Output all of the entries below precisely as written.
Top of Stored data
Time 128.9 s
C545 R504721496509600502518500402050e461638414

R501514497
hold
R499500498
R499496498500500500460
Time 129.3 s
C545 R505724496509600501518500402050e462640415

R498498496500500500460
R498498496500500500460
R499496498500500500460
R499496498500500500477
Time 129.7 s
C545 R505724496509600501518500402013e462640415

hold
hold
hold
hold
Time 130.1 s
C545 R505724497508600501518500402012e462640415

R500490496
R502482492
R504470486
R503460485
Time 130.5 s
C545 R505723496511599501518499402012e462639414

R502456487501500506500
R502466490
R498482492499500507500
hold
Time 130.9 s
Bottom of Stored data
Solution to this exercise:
Time 128.9 s
C545 R504721496509600502518500402050e461638414

R501514497
hold
R499500498
R499496498500500500460
Time 129.3 s
C545 R505724496509600501518500402050e462640415

R498498496500500500460
R498498496500500500460
R499496498500500500460
R499496498500500500477
Time 129.7 s
C545 R505724496509600501518500402013e462640415

hold
hold
hold
hold
Time 130.1 s
C545 R505724497508600501518500402012e462640415

R500490496
R502482492
R504470486
R503460485
Time 130.5 s
C545 R505723496511599501518499402012e462639414

R502456487501500506500
R502466490
R498482492499500507500
hold
Time 130.9 s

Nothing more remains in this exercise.